New Delhi: As global fuel prices continue to climb following the intensifying conflict in West Asia, BJP IT Cell chief Amit Malviya has highlighted India’s comparatively modest fuel price revision, calling it a significant example of economic resilience during an international crisis.
The sharp rise in crude oil prices was triggered by disruptions in the Strait of Hormuz — one of the world’s most crucial oil transit routes — after tensions escalated in the region earlier this year. Brent crude crossed the $100-per-barrel mark for much of April and early May, pushing fuel prices higher across several major economies.

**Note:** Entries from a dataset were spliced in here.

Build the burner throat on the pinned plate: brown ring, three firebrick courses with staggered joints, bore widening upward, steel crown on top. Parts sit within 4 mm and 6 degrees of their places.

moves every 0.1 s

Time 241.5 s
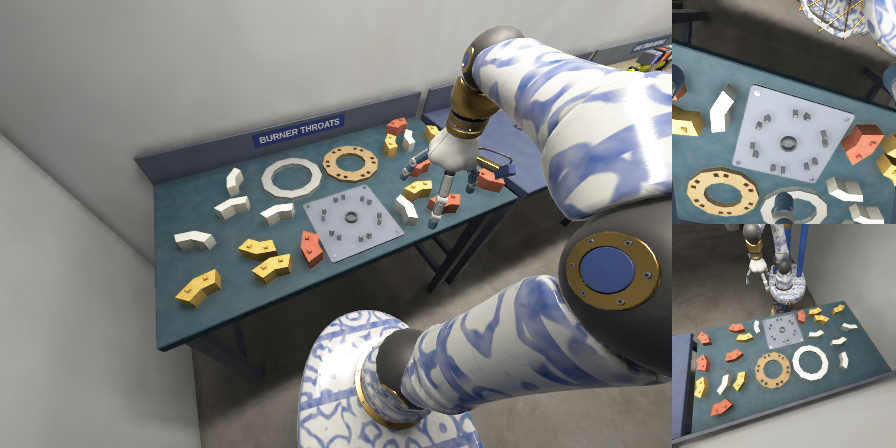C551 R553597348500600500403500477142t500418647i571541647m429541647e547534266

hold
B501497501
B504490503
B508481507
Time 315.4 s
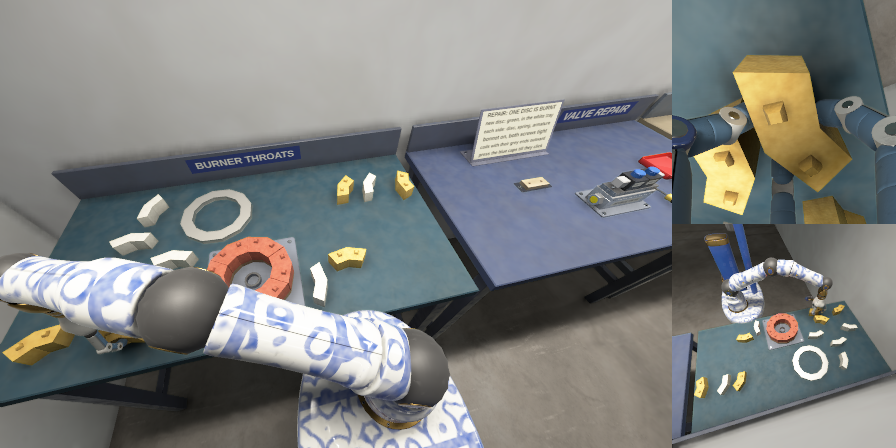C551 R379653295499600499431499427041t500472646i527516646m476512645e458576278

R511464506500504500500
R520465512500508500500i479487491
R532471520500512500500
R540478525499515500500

According to figures shared by Malviya, many countries witnessed steep hikes in petrol and diesel rates between February 23 and May 15, 2026. Myanmar recorded an 89.7 per cent jump in petrol prices and a massive 112.7 per cent increase in diesel rates. Malaysia saw petrol prices rise by 56.3 per cent and diesel by 71.2 per cent, while Pakistan reported increases of 54.9 per cent and 44.9 per cent, respectively.
The United States also saw notable fuel inflation, with petrol prices climbing 44.5 per cent and diesel 48.1 per cent. In the UAE, petrol rose 52.4 per cent while diesel surged 86.1 per cent. European economies such as the UK and Germany also experienced substantial increases.
In contrast, India’s fuel price increase remained limited to 3.2 per cent for petrol and 3.4 per cent for diesel, making it one of the lowest among major market-driven economies. Only Saudi Arabia reported no change, largely due to direct government subsidies.
Malviya stated that this stability was possible because India’s public sector oil marketing companies, which account for nearly 90 per cent of retail fuel sales, absorbed significant financial pressure instead of immediately transferring the burden to consumers.
For nearly 76 days after the conflict intensified, fuel prices in India remained largely unchanged despite mounting global crude costs. Industry estimates suggest these under-recoveries reached nearly Rs 1,000 crore per day.
The Rs 3 per litre revision announced on May 15 marks the first significant price adjustment in nearly four years and represents only a small increase on the average fuel base price.
Malviya argued that controlling fuel inflation is critical because rising fuel costs impact transportation, food prices, logistics and overall household expenses. He described India’s response as a calibrated strategy aimed at protecting citizens from sudden global shocks while maintaining economic stability.
He noted that while several countries passed on steep price increases directly to consumers, India managed to soften the impact significantly, ensuring inflationary pressures remained relatively contained.